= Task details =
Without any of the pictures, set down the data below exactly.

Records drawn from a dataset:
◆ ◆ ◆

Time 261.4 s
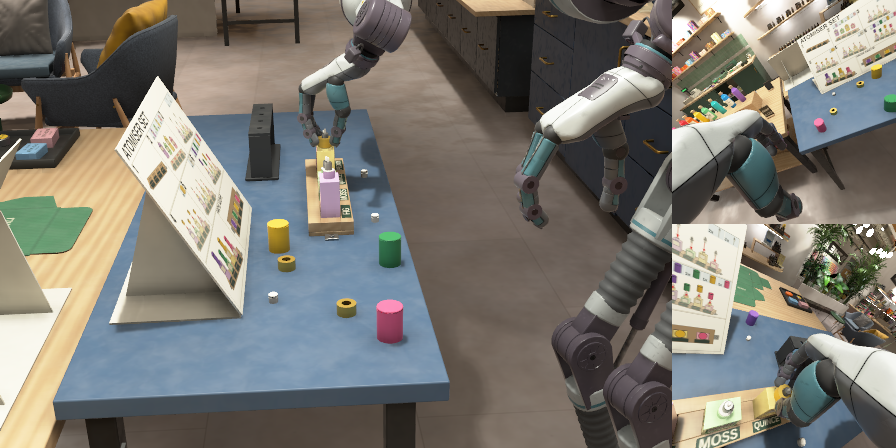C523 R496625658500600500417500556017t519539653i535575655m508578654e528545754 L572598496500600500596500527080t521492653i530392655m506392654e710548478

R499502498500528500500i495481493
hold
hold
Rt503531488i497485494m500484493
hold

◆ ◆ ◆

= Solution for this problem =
Time 261.4 s
C523 R496625658500600500417500556017t519539653i535575655m508578654e528545754 L572598496500600500596500527080t521492653i530392655m506392654e710548478

R499502498500528500500i495481493
hold
hold
Rt503531488i497485494m500484493
hold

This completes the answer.